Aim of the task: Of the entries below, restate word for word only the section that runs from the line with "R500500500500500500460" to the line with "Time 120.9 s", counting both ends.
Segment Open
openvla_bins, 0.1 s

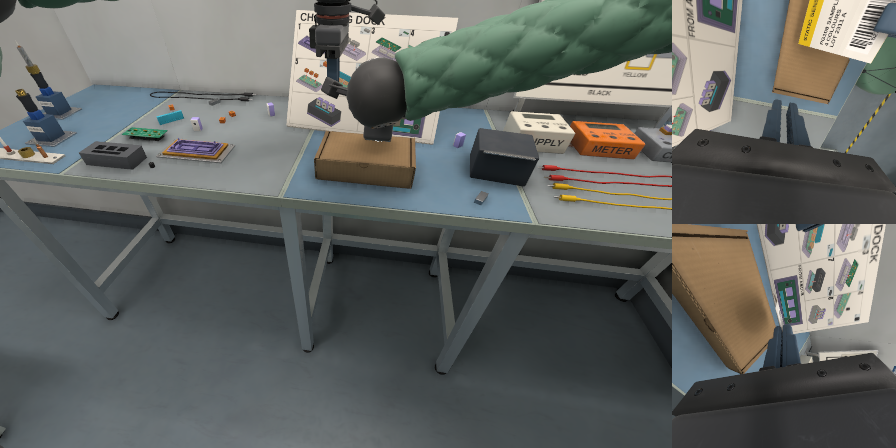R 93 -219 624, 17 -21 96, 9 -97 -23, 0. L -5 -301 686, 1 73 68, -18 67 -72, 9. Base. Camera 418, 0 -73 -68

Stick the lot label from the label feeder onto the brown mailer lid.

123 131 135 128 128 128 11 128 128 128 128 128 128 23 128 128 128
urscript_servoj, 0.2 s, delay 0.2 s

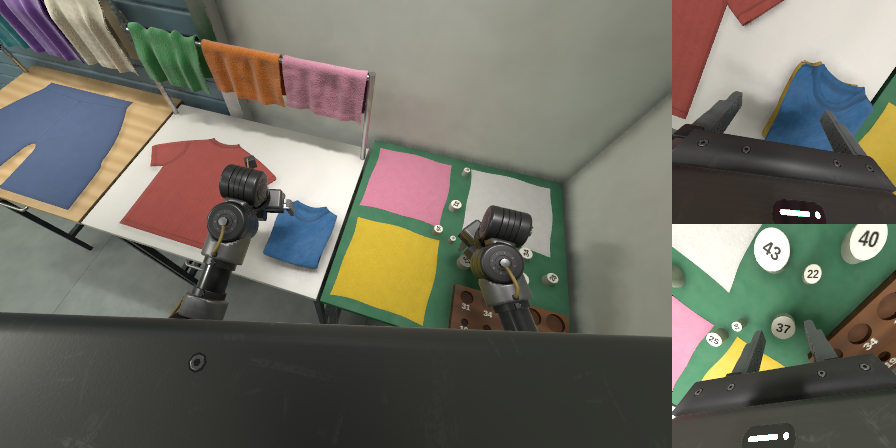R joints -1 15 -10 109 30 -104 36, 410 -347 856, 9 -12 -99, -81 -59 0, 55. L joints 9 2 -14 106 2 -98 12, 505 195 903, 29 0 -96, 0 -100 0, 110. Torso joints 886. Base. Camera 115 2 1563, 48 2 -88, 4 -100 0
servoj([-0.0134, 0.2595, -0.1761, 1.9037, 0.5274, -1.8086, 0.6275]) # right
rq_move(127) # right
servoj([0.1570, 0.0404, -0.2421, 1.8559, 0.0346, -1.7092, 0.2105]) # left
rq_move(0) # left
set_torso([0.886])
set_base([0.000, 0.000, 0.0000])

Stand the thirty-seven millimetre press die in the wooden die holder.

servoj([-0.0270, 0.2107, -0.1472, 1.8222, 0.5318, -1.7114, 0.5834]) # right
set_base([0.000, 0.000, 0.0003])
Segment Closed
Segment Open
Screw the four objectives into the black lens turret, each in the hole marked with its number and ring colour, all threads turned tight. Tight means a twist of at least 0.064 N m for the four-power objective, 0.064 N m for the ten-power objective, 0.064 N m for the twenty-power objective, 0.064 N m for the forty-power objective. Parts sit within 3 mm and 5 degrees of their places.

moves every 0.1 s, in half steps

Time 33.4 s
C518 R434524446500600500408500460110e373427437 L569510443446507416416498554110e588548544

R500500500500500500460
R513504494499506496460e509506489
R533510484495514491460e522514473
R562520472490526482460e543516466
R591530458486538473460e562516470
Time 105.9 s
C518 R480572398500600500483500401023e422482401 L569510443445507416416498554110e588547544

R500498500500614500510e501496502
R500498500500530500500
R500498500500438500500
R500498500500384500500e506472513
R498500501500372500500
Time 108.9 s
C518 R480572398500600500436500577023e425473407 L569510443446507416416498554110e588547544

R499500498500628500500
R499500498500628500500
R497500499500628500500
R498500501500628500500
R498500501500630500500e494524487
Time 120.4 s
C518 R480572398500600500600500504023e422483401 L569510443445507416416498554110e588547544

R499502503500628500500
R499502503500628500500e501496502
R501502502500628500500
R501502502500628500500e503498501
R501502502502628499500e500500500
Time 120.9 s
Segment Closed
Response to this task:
R500500500500500500460
R513504494499506496460e509506489
R533510484495514491460e522514473
R562520472490526482460e543516466
R591530458486538473460e562516470
Time 105.9 s
C518 R480572398500600500483500401023e422482401 L569510443445507416416498554110e588547544

R500498500500614500510e501496502
R500498500500530500500
R500498500500438500500
R500498500500384500500e506472513
R498500501500372500500
Time 108.9 s
C518 R480572398500600500436500577023e425473407 L569510443446507416416498554110e588547544

R499500498500628500500
R499500498500628500500
R497500499500628500500
R498500501500628500500
R498500501500630500500e494524487
Time 120.4 s
C518 R480572398500600500600500504023e422483401 L569510443445507416416498554110e588547544

R499502503500628500500
R499502503500628500500e501496502
R501502502500628500500
R501502502500628500500e503498501
R501502502502628499500e500500500
Time 120.9 s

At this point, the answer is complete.